Request for GAO report

Similarly, in a March 13, 2014 letter to the Government Accountability Office, Housing Subcommittee Ranking Member Randy Neugebauer (R-TX) and Congressman Ed Royce (R-CA) asked the GAO for an oral status report by April 15 and a completed written report by May 15 on the costs and benefits of the TRIA and the potential impact of not reauthorizing the law. Noting that the price of terrorism insurance had declined 70 percent since the September 11th attacks and that the availability of terrorism insurance has increased, Neugebauer and Royce argue that "As availability of terrorism insurance coverage has improved, so too has reinsurance capacity and the ability of insurers to price the risks." Neugebauer-Royce Letter

Thus, given the skepticism of many Congressional Republicans about, and in some cases their hostility to, an extension of the TRIA program, it seems clear that the primary impetus for any TRIA reauthorization is likely to come from the Senate where Senate Democrats on the Banking Committee by and large are very supportive of the TRIA program and where some Senate Republicans, such as Senator Mark Kirk of Illinois and Dean Heller of Nevada are also supportive. December 16, 2013 Kirk-Heller letter supporting a TRIA reauthorization. Accordingly, today's introduction of the senators' TRIA extension bill is an important development.

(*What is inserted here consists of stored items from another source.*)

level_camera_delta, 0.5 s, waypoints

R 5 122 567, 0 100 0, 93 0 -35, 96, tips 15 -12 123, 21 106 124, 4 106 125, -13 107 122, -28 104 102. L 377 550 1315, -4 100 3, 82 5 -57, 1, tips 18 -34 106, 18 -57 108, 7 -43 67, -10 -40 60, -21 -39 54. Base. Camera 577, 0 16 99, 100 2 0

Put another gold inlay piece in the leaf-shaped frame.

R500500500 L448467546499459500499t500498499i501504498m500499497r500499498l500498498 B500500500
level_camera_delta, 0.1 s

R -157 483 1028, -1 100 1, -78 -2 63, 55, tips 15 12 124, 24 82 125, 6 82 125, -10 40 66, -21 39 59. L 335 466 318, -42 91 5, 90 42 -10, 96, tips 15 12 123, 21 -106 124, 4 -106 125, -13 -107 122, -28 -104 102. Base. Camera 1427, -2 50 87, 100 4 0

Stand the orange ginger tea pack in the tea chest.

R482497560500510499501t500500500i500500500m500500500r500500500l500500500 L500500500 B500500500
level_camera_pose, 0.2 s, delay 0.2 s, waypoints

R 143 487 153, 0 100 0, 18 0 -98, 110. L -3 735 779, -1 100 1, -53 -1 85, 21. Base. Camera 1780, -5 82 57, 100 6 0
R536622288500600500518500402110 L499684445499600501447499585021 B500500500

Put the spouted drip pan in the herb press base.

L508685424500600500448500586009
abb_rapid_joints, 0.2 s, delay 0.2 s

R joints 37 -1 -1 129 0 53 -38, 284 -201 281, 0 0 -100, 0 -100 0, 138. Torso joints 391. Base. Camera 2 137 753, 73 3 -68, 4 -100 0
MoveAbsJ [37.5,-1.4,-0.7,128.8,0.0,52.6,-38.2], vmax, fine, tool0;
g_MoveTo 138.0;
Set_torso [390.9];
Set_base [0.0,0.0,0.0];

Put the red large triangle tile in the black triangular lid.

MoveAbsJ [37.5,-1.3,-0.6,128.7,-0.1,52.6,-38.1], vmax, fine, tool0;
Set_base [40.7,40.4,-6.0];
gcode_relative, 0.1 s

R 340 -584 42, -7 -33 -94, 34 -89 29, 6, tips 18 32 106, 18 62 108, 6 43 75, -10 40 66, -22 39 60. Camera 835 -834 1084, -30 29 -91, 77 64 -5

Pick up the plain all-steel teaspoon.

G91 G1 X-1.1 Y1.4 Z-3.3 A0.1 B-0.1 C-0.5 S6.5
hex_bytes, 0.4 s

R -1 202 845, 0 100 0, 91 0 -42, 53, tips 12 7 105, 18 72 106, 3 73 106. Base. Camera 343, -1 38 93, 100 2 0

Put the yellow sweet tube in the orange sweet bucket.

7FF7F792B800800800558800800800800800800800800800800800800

When the senators introduced their bill, they noted their interest in proceeding promptly with a reauthorization of the TRIA program. There are some indications that they may be seeking a Banking Committee markup of their TRIA bill shortly after the Committee's scheduled April 29th markup of the Johnson/Crapo GSE reform bill concludes. We will continue to provide TRIA reauthorization updates as developments warrant.